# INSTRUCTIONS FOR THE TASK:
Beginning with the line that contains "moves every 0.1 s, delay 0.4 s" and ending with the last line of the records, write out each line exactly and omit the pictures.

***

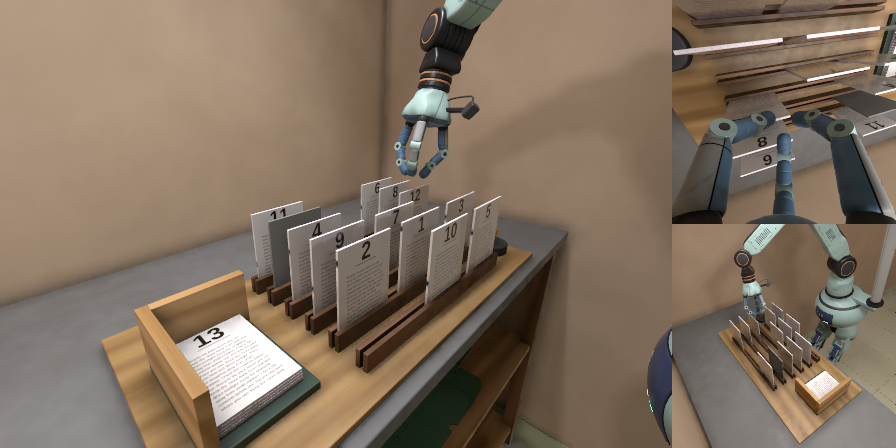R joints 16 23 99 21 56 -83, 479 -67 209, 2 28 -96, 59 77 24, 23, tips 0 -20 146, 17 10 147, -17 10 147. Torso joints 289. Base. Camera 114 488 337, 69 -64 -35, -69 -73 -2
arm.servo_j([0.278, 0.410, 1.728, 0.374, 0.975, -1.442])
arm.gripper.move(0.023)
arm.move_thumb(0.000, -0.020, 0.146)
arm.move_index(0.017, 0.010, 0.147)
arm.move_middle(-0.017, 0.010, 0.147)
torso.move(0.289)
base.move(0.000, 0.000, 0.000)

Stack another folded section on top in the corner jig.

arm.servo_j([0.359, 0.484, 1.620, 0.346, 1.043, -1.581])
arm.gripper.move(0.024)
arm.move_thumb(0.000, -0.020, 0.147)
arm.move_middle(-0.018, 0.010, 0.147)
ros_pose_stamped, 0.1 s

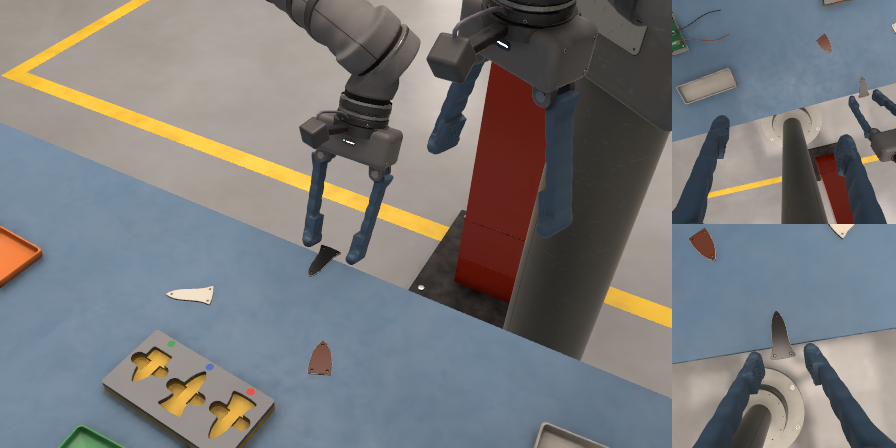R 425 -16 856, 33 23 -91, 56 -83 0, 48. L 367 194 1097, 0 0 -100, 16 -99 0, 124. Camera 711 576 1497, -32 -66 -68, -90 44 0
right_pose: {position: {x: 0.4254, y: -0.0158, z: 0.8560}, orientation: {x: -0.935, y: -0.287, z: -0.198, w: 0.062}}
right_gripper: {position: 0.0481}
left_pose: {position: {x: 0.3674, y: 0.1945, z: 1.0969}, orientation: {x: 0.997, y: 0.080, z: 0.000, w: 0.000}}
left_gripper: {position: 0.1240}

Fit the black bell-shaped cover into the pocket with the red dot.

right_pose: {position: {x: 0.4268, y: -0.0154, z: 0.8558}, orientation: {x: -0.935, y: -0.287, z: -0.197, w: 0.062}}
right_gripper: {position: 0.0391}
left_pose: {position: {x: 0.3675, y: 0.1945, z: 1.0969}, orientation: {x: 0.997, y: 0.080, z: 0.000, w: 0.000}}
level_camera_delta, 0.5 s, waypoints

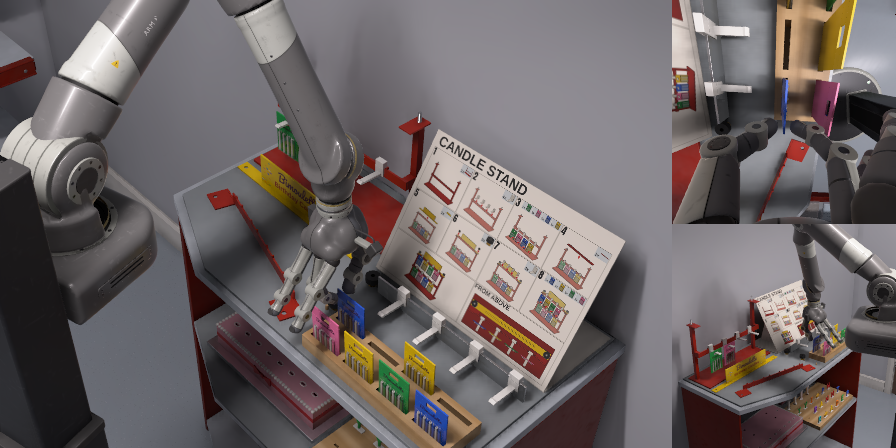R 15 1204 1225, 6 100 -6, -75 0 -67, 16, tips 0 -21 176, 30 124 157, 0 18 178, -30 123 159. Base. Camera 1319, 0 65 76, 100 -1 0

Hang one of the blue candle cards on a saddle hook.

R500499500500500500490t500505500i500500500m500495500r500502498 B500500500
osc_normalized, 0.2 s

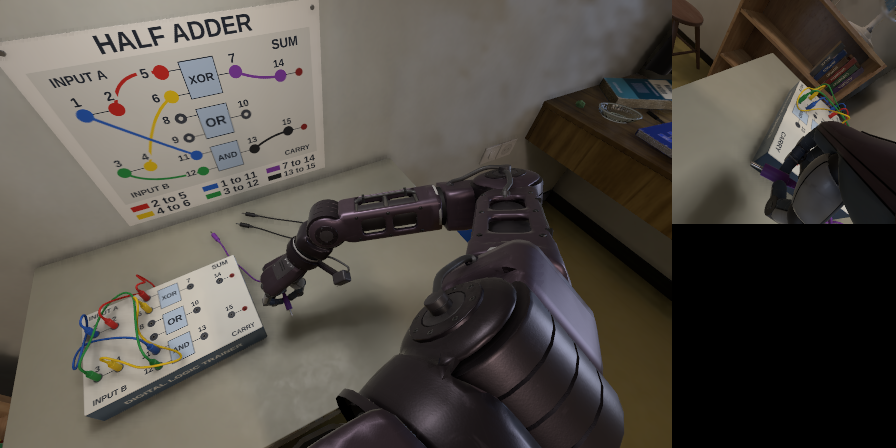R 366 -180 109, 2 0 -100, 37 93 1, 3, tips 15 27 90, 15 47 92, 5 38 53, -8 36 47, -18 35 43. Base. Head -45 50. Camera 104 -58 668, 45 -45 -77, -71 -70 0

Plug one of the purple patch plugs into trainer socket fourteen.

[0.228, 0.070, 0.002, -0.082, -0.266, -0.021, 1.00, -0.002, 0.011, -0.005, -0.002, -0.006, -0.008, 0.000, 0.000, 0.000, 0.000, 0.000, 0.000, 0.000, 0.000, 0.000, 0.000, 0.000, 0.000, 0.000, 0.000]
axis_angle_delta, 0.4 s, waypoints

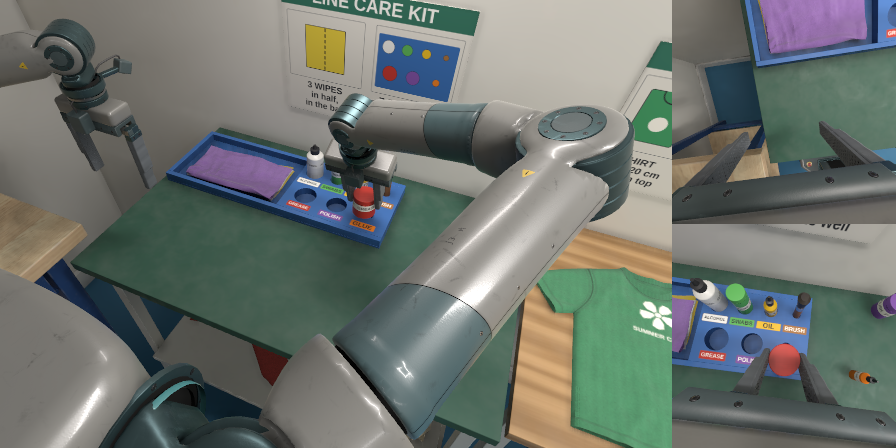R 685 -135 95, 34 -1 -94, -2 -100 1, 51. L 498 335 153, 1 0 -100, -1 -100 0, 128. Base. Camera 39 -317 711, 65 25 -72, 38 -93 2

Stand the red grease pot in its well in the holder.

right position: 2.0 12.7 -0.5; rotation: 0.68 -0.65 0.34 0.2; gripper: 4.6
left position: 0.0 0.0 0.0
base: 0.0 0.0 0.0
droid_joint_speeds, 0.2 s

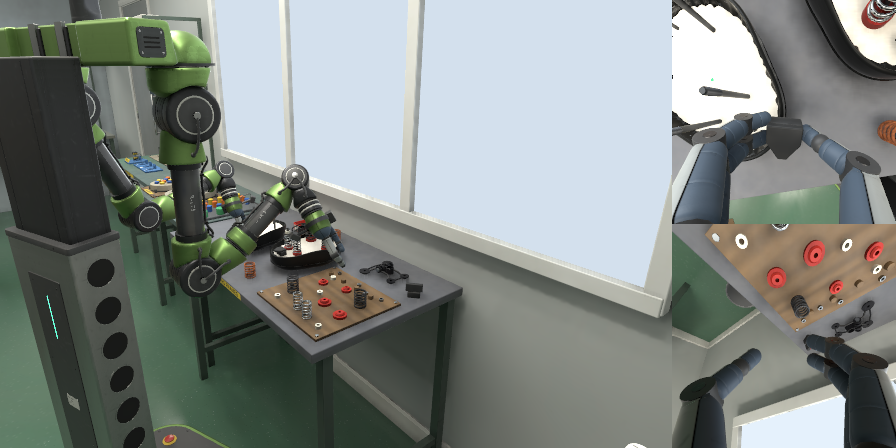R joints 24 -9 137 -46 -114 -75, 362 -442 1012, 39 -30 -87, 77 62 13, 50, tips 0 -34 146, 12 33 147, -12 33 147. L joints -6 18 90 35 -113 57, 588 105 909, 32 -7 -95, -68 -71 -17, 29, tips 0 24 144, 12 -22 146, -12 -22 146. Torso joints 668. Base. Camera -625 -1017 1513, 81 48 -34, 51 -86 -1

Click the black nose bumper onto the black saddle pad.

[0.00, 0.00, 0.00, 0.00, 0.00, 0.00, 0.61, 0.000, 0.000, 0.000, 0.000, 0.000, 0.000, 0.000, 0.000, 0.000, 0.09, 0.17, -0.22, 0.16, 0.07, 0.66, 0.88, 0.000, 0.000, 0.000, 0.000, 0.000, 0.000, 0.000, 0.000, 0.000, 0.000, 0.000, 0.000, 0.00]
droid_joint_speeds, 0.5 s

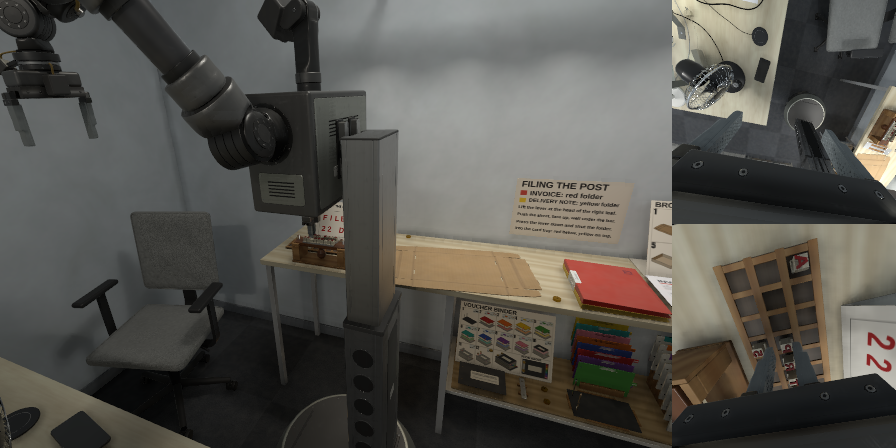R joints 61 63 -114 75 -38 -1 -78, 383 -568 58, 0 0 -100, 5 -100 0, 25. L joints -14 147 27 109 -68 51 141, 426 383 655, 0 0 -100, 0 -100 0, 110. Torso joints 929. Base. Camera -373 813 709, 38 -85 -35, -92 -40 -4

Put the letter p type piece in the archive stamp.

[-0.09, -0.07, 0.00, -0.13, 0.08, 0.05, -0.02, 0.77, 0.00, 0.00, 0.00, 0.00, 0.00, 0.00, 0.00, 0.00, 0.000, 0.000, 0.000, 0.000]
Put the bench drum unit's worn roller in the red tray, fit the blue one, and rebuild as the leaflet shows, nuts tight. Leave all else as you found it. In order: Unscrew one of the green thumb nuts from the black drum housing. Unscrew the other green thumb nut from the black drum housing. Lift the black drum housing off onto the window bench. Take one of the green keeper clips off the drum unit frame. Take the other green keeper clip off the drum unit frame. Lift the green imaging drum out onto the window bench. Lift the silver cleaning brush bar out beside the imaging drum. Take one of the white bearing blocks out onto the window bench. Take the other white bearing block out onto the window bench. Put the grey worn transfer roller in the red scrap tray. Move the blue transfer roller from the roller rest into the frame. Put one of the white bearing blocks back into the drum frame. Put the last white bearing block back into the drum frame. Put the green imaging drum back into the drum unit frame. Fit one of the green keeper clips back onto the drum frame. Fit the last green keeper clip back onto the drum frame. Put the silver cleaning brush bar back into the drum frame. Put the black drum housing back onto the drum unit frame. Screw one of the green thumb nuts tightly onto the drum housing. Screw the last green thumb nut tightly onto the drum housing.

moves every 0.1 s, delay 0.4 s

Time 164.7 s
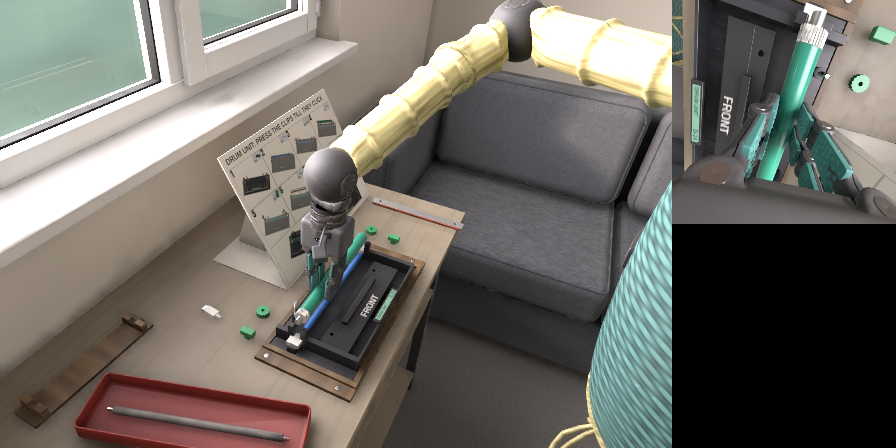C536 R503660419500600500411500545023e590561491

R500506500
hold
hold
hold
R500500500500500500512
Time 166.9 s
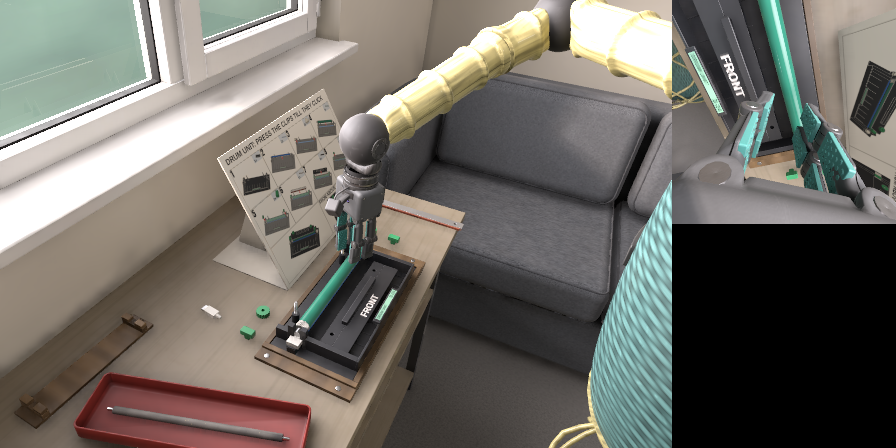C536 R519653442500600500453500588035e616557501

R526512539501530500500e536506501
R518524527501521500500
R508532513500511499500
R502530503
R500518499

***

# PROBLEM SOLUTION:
moves every 0.1 s, delay 0.4 s

Time 164.7 s
C536 R503660419500600500411500545023e590561491

R500506500
hold
hold
hold
R500500500500500500512
Time 166.9 s
C536 R519653442500600500453500588035e616557501

R526512539501530500500e536506501
R518524527501521500500
R508532513500511499500
R502530503
R500518499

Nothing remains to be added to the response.